27 de março de 2009

Máxima

Mal toma consciência de que a chamam, Máxima deixa o pinheiro para trás e desata a correr com ímpeto de pavor. A mata é espessa e Máxima pouco enxerga naquela neblina, arranha-se por silvas, azevinhos e giestas, desvia-se de pinheiros, carvalhos e vidoeiros, tropeça em calhaus de quartzo, escorrega em camadas de caruma, ouve (ou pensa ouvir) o bater das asas de uns corvos tomados do mesmo pânico, Máxima é um animal acossado numa fuga que vale a vida. Debalde: a voz cava teima em fazer-se ouvir: Máxima, Máxima!

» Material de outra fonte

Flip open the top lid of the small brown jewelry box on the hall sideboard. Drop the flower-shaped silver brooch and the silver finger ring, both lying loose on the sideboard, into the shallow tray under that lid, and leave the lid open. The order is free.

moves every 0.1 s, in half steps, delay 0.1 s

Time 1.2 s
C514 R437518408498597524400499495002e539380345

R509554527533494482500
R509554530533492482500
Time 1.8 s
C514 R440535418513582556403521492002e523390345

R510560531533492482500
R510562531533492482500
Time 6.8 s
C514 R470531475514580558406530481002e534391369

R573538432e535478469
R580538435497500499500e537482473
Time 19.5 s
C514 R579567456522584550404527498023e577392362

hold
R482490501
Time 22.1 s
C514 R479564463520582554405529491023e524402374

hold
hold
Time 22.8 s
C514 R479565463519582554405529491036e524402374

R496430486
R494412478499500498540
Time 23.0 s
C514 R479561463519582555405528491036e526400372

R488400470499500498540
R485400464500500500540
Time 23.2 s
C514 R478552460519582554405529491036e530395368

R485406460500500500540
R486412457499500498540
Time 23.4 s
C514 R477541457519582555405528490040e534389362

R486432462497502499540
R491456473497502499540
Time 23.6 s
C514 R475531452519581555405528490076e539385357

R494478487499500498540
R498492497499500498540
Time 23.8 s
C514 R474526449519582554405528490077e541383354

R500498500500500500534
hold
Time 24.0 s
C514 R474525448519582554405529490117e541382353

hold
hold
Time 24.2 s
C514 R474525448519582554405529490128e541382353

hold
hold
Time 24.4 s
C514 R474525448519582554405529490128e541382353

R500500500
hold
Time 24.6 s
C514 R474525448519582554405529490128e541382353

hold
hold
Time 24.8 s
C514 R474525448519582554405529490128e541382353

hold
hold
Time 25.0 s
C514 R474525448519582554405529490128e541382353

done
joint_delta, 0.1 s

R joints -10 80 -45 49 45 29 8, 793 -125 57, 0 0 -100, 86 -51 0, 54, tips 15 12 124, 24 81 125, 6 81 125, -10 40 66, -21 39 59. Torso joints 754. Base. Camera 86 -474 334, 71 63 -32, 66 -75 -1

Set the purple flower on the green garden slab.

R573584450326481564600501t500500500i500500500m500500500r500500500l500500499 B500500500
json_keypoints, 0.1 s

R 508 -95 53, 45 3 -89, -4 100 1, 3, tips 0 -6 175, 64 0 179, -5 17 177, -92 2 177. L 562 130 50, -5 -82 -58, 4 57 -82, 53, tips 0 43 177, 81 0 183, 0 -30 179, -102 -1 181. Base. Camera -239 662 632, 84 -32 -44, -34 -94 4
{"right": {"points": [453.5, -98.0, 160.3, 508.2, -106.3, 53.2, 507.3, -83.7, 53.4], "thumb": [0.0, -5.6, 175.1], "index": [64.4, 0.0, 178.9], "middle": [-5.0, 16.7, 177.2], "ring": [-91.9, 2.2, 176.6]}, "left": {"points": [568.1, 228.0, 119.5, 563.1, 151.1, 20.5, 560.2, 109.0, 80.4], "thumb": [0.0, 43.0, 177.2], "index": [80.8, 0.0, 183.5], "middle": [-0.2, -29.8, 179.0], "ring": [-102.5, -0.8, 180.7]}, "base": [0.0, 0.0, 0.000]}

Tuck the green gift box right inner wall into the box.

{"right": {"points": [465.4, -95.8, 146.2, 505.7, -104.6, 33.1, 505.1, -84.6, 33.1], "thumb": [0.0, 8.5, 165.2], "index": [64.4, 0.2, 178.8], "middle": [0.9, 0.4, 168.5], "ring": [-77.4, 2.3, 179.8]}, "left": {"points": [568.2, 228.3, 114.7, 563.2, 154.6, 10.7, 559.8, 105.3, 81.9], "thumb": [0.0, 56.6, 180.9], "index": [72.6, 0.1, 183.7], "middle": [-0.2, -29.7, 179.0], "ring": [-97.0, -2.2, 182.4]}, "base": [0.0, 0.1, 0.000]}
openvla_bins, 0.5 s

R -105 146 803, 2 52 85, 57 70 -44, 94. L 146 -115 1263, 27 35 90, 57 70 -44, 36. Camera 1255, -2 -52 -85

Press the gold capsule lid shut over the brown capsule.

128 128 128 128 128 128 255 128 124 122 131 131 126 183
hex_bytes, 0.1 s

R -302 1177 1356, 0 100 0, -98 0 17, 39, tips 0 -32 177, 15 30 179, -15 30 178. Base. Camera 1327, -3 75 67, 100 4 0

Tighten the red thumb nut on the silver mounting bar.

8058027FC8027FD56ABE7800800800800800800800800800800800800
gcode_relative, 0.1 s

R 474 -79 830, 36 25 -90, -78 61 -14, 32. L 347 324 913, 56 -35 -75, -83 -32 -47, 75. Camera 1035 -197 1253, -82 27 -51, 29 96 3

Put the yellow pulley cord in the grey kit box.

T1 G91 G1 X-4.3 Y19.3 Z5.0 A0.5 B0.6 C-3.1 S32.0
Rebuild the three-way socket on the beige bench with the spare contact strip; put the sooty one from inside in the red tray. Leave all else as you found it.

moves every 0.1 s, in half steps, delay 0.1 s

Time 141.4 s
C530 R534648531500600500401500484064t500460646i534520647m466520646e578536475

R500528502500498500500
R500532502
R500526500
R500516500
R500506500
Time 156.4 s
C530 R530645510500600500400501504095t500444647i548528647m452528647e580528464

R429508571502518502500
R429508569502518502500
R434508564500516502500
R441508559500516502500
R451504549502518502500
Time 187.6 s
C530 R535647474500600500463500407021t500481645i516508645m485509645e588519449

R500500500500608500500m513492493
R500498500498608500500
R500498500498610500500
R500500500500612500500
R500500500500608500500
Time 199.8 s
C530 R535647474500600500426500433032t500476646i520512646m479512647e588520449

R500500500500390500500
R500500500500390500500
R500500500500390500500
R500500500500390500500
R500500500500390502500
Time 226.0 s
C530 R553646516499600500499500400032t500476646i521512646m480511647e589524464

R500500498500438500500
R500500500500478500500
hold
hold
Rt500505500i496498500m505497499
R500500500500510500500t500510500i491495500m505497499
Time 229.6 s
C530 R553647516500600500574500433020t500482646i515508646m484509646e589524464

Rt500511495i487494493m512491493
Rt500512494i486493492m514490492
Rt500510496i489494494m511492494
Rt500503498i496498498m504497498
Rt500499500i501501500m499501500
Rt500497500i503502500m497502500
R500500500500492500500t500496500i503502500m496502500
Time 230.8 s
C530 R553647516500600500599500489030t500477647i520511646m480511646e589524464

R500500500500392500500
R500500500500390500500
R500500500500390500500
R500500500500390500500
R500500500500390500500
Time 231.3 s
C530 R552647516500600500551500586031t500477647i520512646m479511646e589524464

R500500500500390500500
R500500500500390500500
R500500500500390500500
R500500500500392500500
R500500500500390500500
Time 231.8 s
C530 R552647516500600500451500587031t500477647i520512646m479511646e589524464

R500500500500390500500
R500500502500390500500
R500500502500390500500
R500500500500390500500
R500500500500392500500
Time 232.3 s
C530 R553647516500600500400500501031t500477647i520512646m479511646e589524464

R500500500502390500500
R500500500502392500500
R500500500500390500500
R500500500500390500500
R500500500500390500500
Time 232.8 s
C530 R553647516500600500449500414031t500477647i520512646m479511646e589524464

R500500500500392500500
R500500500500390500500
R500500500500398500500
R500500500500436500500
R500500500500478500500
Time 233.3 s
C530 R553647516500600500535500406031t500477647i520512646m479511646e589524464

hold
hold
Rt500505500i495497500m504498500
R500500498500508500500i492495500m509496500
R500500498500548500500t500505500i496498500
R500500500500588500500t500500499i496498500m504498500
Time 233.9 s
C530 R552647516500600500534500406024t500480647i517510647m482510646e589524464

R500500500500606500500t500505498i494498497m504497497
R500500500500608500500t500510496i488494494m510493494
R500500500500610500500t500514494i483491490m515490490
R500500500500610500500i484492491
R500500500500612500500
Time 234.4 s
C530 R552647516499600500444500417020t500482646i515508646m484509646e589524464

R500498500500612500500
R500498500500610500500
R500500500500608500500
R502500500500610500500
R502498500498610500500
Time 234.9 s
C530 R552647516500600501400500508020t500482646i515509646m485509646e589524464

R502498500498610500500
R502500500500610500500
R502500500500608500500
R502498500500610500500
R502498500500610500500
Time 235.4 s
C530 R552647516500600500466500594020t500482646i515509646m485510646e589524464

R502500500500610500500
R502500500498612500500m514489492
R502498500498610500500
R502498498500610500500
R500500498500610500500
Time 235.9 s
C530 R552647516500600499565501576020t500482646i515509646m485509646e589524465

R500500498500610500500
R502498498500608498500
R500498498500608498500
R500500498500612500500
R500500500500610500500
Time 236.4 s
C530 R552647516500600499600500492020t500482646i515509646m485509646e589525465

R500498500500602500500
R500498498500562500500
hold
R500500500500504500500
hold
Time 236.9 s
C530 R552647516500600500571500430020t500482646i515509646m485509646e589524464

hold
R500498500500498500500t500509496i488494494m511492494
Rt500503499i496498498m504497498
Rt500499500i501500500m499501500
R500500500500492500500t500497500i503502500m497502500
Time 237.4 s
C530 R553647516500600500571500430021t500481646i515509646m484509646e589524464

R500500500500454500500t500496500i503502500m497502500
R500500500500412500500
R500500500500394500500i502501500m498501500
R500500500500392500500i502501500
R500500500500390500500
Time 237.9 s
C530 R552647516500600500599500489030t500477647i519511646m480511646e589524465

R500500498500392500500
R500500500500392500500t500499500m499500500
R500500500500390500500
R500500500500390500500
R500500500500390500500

Não olha para trás, continua a correr sem destino, bem sabe que as forças lhe vão acabar, os pulmões são foles furados, as pernas bigornas, o cabelo é vime que lhe atrapalha os olhos, o pescoço uma camurça húmida de transpiração e a voz, sempre a voz, sopra-lhe nos ouvidos um bafo quente: Máxima, Máxima.

Sente uma bofetada no rosto e pára, estaca sem que o tivesse ordenado aos membros. A cara arde-lhe como uma febre. O nevoeiro dissipa-se e Máxima apercebe-se que não se encontra em bosque algum, mas deitada numa cama, a sua cama.

“Máxima, Máxima!! O que tens?”

“Nada. Não tenho nada.”

(Cont.)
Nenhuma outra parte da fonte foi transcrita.